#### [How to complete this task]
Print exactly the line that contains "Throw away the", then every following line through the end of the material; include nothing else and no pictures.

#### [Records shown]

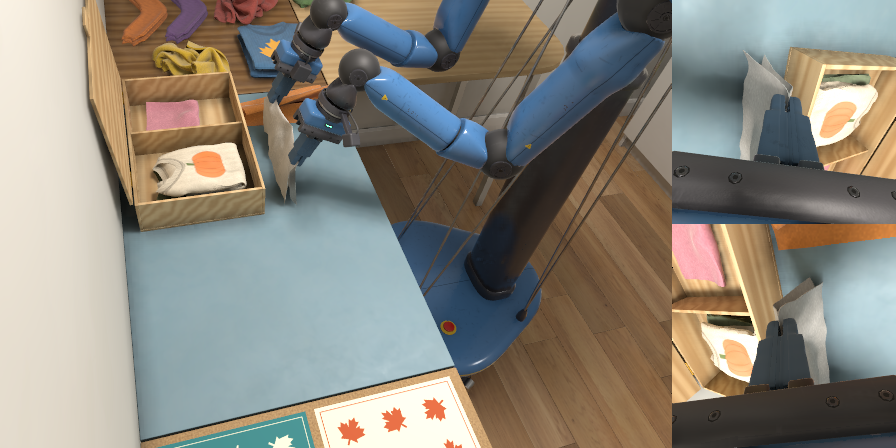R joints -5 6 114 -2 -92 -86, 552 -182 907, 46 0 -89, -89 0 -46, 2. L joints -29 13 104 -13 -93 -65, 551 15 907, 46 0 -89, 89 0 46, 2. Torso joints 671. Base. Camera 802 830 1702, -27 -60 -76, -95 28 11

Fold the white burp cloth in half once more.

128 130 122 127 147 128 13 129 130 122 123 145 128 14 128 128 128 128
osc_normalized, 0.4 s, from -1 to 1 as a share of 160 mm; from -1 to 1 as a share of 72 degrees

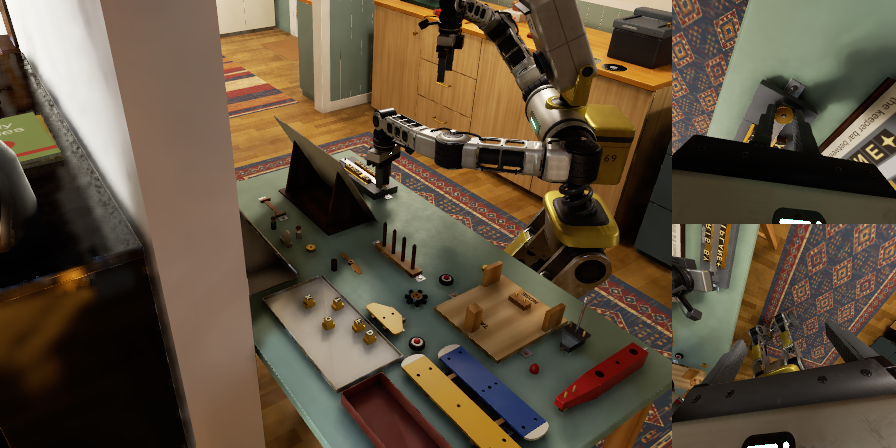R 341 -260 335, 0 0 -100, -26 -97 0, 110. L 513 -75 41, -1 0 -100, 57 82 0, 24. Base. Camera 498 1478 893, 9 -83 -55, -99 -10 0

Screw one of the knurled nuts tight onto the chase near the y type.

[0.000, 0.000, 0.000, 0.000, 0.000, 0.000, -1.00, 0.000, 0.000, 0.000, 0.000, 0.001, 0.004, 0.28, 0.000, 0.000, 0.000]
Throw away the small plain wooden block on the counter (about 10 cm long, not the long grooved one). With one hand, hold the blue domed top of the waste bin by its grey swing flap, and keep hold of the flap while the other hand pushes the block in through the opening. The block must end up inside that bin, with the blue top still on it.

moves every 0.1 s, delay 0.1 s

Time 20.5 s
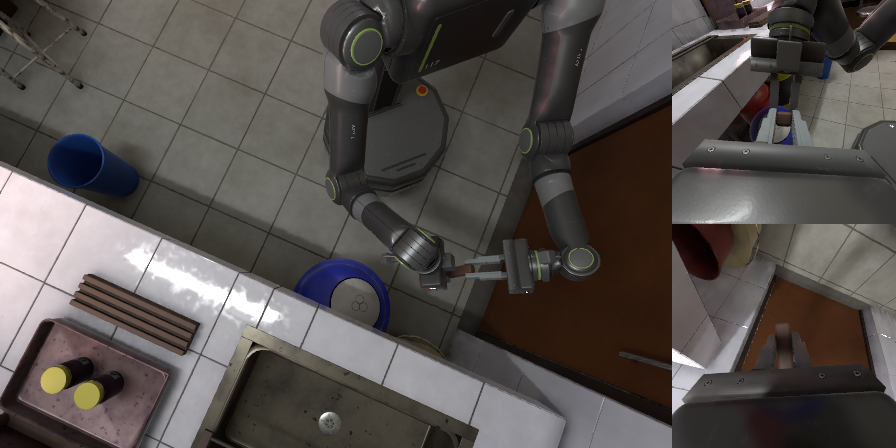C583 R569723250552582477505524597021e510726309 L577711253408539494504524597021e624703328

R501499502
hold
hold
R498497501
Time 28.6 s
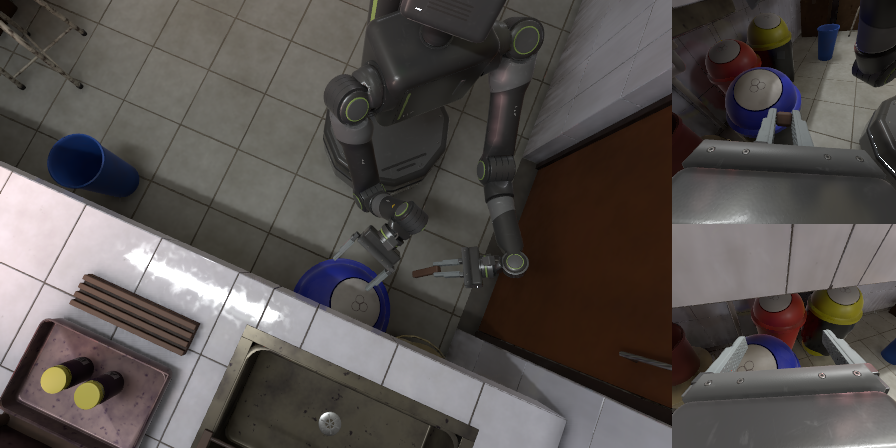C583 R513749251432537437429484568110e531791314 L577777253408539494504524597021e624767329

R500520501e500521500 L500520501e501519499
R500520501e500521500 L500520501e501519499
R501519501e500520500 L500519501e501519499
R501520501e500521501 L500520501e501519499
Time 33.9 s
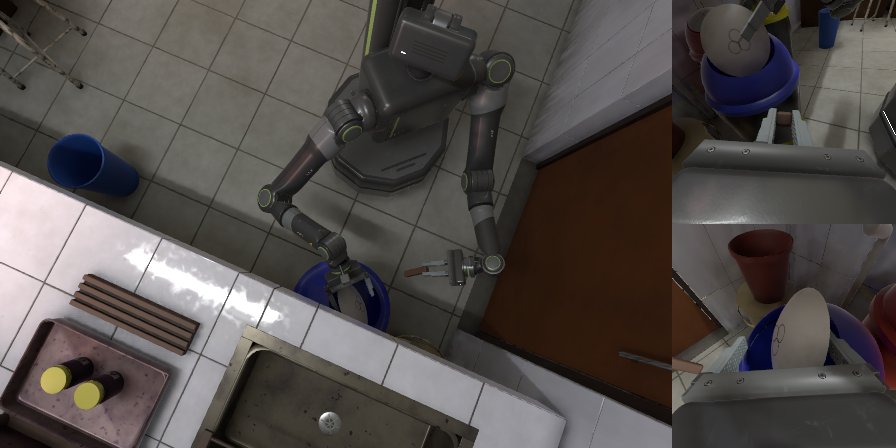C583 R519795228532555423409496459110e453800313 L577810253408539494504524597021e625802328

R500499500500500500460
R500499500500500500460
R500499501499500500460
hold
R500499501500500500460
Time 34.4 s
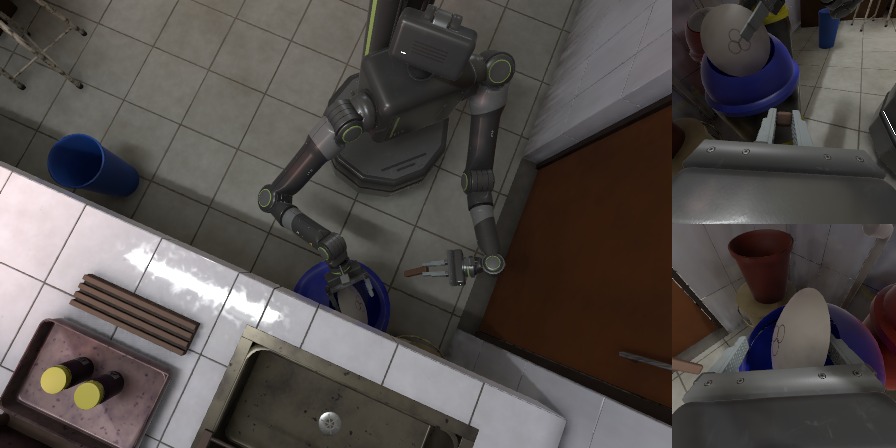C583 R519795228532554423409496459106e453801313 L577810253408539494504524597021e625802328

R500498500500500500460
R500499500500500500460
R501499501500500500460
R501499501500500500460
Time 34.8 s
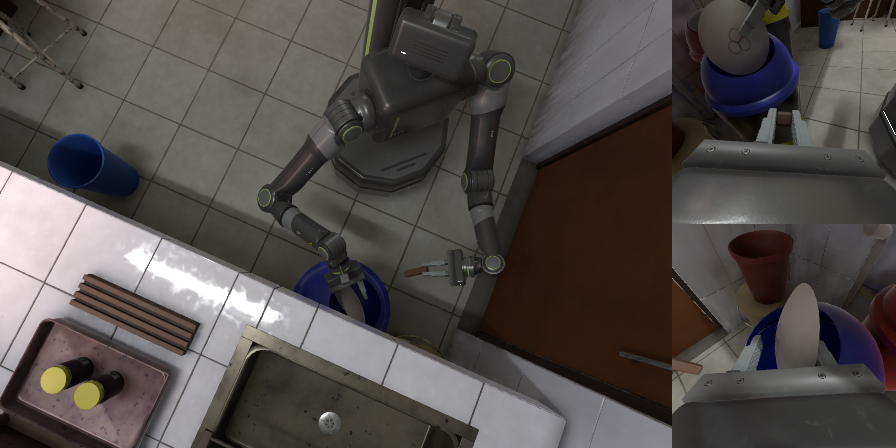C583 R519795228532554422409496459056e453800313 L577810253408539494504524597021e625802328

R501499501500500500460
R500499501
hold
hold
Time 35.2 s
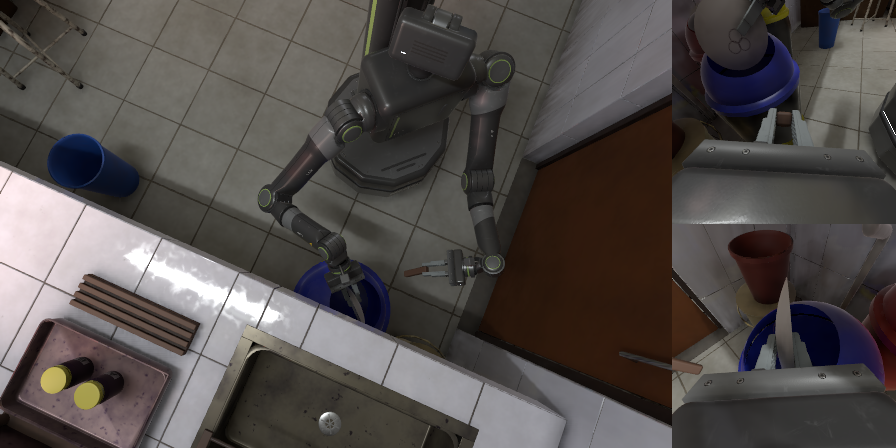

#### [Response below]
Throw away the small plain wooden block on the counter (about 10 cm long, not the long grooved one). With one hand, hold the blue domed top of the waste bin by its grey swing flap, and keep hold of the flap while the other hand pushes the block in through the opening. The block must end up inside that bin, with the blue top still on it.

moves every 0.1 s, delay 0.1 s

Time 20.5 s
C583 R569723250552582477505524597021e510726309 L577711253408539494504524597021e624703328

R501499502
hold
hold
R498497501
Time 28.6 s
C583 R513749251432537437429484568110e531791314 L577777253408539494504524597021e624767329

R500520501e500521500 L500520501e501519499
R500520501e500521500 L500520501e501519499
R501519501e500520500 L500519501e501519499
R501520501e500521501 L500520501e501519499
Time 33.9 s
C583 R519795228532555423409496459110e453800313 L577810253408539494504524597021e625802328

R500499500500500500460
R500499500500500500460
R500499501499500500460
hold
R500499501500500500460
Time 34.4 s
C583 R519795228532554423409496459106e453801313 L577810253408539494504524597021e625802328

R500498500500500500460
R500499500500500500460
R501499501500500500460
R501499501500500500460
Time 34.8 s
C583 R519795228532554422409496459056e453800313 L577810253408539494504524597021e625802328

R501499501500500500460
R500499501
hold
hold
Time 35.2 s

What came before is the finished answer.